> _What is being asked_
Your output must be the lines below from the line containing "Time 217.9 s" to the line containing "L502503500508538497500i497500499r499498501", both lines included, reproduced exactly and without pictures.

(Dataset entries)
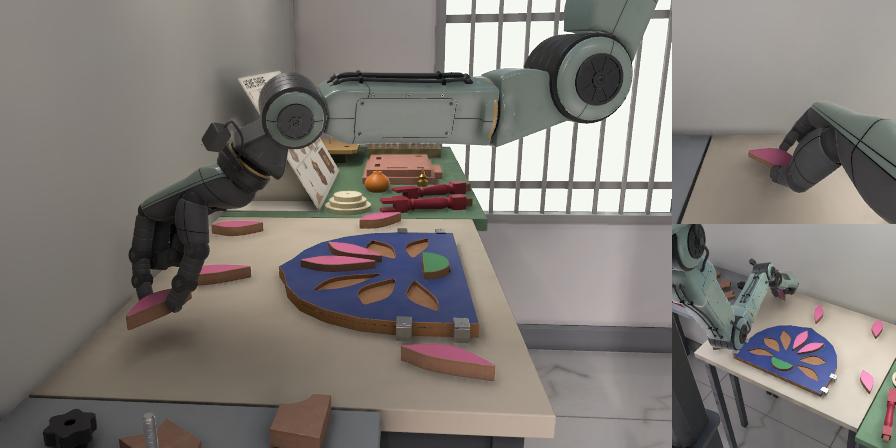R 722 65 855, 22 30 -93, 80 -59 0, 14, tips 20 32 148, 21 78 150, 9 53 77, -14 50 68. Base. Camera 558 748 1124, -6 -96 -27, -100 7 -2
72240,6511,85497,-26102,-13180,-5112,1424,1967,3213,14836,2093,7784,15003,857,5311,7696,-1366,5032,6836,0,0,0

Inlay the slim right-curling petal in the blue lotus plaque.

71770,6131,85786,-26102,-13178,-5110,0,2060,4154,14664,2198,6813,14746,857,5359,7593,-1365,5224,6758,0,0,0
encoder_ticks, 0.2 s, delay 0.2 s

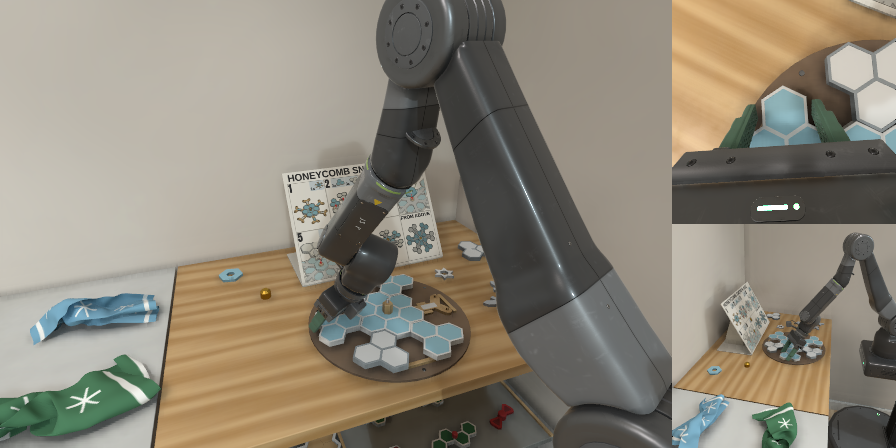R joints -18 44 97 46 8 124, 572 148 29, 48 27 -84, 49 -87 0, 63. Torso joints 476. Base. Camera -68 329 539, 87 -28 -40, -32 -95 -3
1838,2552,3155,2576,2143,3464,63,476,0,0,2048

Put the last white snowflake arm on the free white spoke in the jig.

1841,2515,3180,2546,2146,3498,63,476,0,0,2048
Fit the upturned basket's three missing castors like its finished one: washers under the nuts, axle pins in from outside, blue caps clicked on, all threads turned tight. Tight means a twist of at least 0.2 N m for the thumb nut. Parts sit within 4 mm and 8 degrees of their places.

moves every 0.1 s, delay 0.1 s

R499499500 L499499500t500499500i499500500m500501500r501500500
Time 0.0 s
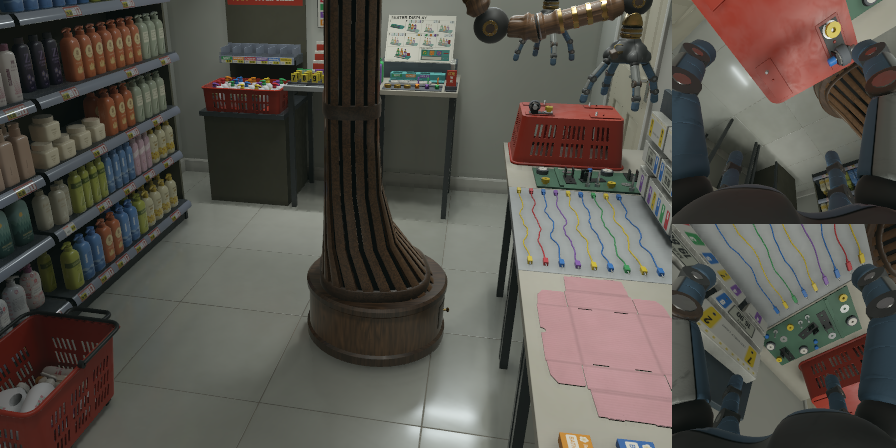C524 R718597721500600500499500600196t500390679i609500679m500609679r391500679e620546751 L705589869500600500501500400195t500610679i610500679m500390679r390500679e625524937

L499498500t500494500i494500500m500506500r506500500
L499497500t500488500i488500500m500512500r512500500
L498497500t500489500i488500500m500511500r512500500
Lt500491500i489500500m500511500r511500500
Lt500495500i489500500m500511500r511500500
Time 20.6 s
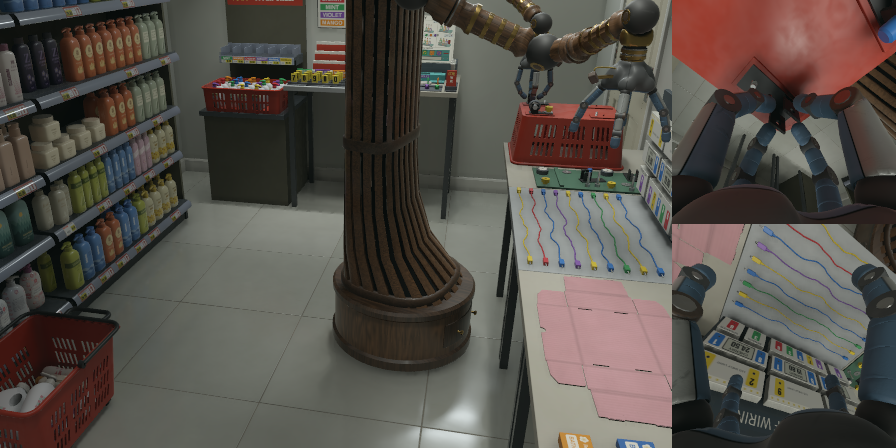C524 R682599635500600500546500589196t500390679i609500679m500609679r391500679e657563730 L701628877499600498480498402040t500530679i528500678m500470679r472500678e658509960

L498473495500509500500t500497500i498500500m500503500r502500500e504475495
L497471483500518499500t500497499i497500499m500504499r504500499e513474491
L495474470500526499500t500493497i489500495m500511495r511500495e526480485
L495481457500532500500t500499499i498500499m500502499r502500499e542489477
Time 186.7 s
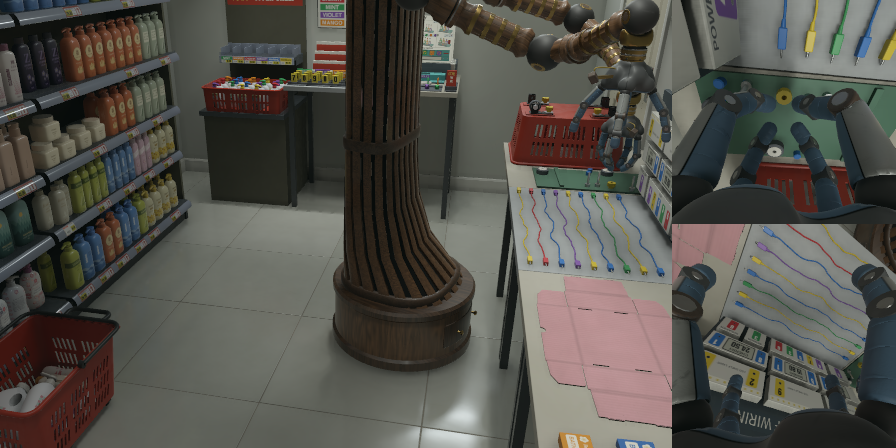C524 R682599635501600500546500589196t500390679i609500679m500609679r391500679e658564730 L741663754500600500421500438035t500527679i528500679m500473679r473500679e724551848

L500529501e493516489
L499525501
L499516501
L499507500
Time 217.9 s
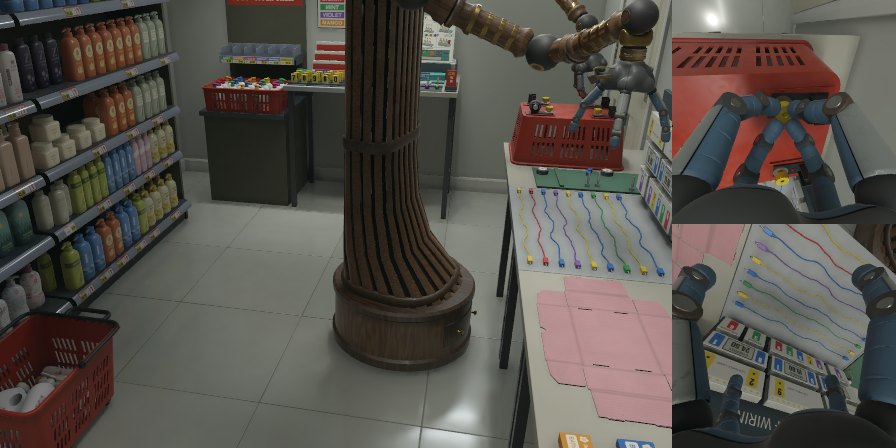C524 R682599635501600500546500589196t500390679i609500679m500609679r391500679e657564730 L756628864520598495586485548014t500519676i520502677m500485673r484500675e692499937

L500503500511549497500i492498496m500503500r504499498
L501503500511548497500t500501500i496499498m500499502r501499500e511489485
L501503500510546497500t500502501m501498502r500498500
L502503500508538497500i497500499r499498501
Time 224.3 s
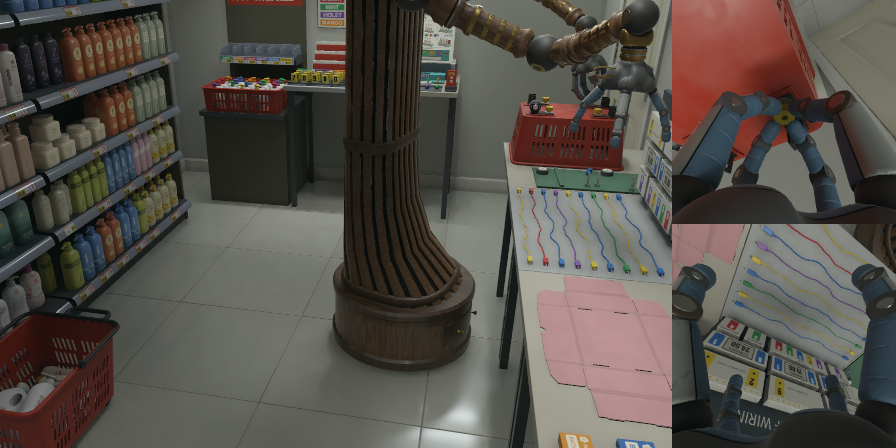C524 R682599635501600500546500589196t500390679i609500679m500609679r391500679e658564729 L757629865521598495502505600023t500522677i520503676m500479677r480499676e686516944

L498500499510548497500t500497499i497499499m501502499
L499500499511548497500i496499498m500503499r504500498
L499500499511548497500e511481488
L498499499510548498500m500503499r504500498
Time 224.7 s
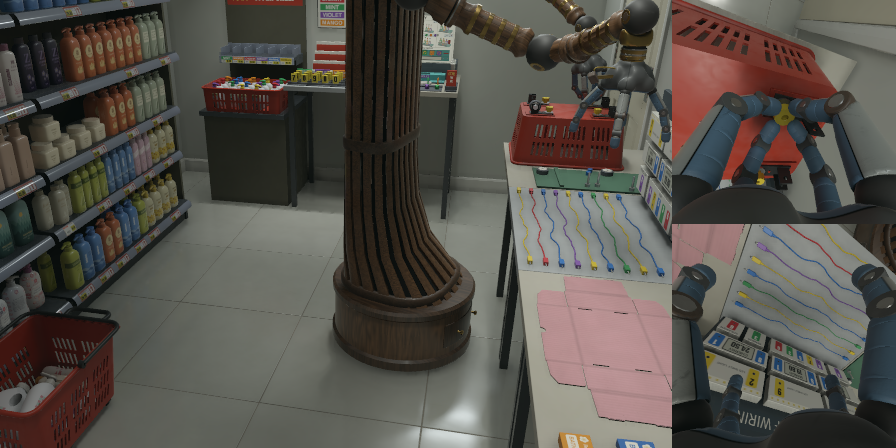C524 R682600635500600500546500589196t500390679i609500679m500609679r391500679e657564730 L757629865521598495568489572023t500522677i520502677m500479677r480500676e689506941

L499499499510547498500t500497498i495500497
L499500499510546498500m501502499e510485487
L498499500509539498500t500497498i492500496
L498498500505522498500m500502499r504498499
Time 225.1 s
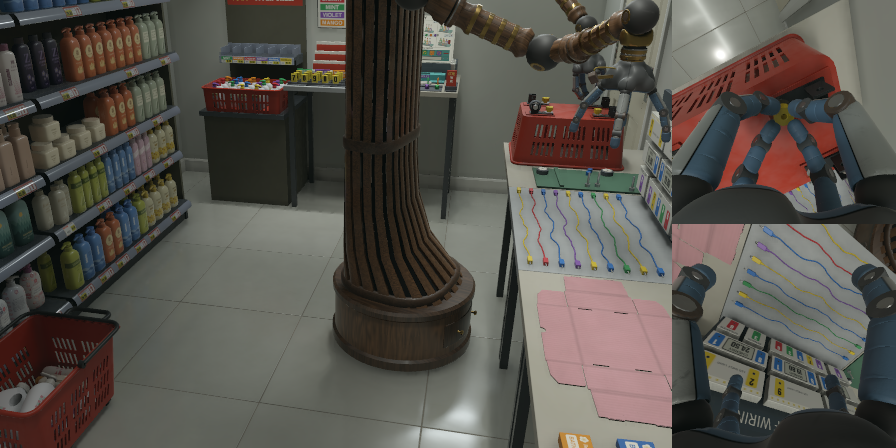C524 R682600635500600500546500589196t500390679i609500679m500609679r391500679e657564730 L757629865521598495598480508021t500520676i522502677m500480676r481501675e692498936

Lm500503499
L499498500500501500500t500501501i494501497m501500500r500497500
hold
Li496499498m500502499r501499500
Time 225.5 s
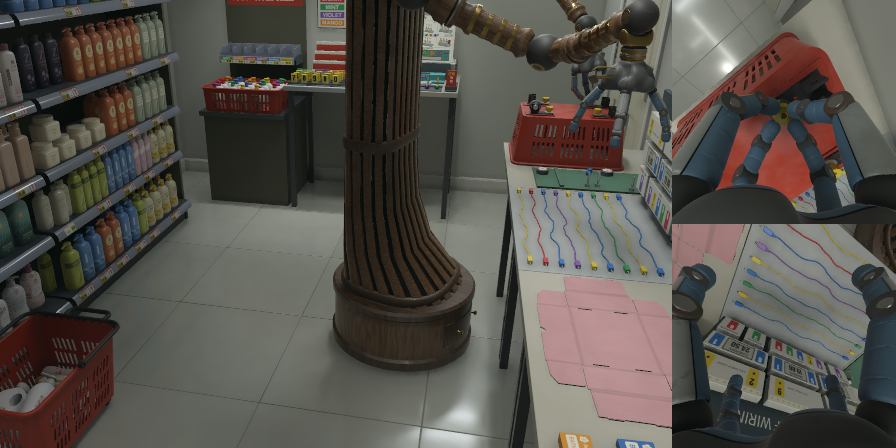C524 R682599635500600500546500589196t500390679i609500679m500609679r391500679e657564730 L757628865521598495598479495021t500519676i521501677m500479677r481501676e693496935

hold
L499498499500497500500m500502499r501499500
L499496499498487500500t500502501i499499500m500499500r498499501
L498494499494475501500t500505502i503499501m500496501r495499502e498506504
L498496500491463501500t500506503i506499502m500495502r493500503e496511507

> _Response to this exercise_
Time 217.9 s
C524 R682599635501600500546500589196t500390679i609500679m500609679r391500679e657564730 L756628864520598495586485548014t500519676i520502677m500485673r484500675e692499937

L500503500511549497500i492498496m500503500r504499498
L501503500511548497500t500501500i496499498m500499502r501499500e511489485
L501503500510546497500t500502501m501498502r500498500
L502503500508538497500i497500499r499498501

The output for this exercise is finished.